Kylian Mbappé szczery do bólu. „Chciałem, żeby PSG mogło zebrać środki na mojego następcę, ale klub robi swoje”
2021-10-04 13:42:48; Aktualizacja: 3 lata temuKylian Mbappé udzielił wywiadu RMC Sport, w którym otwarcie poinformował, że tego lata poprosił o transfer, lecz to Paris Saint-Germain dobrowolnie zrezygnowało z takiego rozwiązania.
Tego lata nazwisko Kyliana Mbappé było jednym z gorętszych na rynku transferowym. O Francuza walczył Real Madryt, który szczególnie pod sam koniec okna składał wielkie oferty, te jednak nie skusiły działaczy Paris Saint-Germain. Wiele spekulowano, że paryżanie chcą grać na czas, by przekonać jeszcze napastnika do pozostania, sam zainteresowany twierdzi jednak, że od samego początku był bardzo szczery wobec działaczy.
- Poprosiłem klub o zgodę na transfer i od tamtego momentu nie dążyłem do przedłużenia umowy - mówi w rozmowie z RMC Sport, która ma zostać opublikowana w całości we wtorek.
- Chciałem, żeby klub poszukał dla mnie rozwiązania, aby mógł mieć też środki na pozyskanie mojego jakościowego następcy.Popularne
Mbappé podkreśla, że na Parc des Princes czuje się szczęśliwy, ale nie zmienia to faktu, że chce spróbować czegoś nowego. Nie zgadza się również z doniesieniami, jakoby unikał rozmów z klubem, który rzekomo usilnie stara się przedłużyć z nim umowę.
- Zawsze byłem szczęśliwy w PSG, przez całe cztery lata, które już tu spędziłem i nadal spędzam. Poinformowałem klub o swoich planach wystarczająco wcześnie, by mógł zareagować. Ale oni robią swoje. Od początku to szanowałem i zapewniłem, że jeśli nie chcą mnie sprzedać, mogę zostać do końca umowy.

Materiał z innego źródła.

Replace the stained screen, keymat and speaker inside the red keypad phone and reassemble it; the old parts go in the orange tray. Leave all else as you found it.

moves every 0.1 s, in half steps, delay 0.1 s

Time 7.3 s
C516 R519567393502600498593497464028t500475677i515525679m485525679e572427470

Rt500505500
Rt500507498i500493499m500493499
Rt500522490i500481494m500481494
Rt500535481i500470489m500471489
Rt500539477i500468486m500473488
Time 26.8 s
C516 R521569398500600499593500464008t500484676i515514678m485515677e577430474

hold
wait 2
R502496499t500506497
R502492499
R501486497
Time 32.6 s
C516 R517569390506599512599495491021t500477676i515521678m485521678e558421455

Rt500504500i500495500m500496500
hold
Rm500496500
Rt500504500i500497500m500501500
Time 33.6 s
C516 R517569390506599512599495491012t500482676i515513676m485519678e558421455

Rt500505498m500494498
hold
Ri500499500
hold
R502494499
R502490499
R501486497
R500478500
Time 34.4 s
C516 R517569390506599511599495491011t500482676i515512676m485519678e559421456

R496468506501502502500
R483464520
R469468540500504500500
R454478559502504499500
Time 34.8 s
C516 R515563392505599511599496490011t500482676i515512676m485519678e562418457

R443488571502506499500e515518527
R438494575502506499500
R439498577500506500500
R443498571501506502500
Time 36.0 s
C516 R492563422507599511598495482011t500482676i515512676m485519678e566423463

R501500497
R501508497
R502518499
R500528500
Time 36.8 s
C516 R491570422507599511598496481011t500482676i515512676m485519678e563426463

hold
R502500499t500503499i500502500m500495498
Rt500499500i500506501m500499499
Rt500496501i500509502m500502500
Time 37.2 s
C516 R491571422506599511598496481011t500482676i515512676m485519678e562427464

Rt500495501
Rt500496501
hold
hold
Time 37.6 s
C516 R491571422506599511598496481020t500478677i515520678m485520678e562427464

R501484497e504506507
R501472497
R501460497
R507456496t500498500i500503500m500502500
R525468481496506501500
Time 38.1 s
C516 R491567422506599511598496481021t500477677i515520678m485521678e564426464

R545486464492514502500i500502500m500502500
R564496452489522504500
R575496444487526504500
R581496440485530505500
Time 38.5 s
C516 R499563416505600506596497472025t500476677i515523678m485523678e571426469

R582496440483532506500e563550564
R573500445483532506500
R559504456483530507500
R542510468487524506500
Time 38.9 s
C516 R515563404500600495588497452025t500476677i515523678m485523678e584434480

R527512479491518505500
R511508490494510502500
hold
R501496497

- Ludzie mówili, że odrzuciłem sześć czy siedem ofert przedłużenia kontraktu, że nie chcę rozmawiać z Leonardo, a to nie była prawda. Nie do mnie należy ocena tej sytuacji, moje stanowisko cały czas było jasne. Powiedziałem, że chcę odejść i oznajmiłem to wystarczająco wcześnie. Już pod koniec lipca dyrektorzy o wszystkim wiedzieli.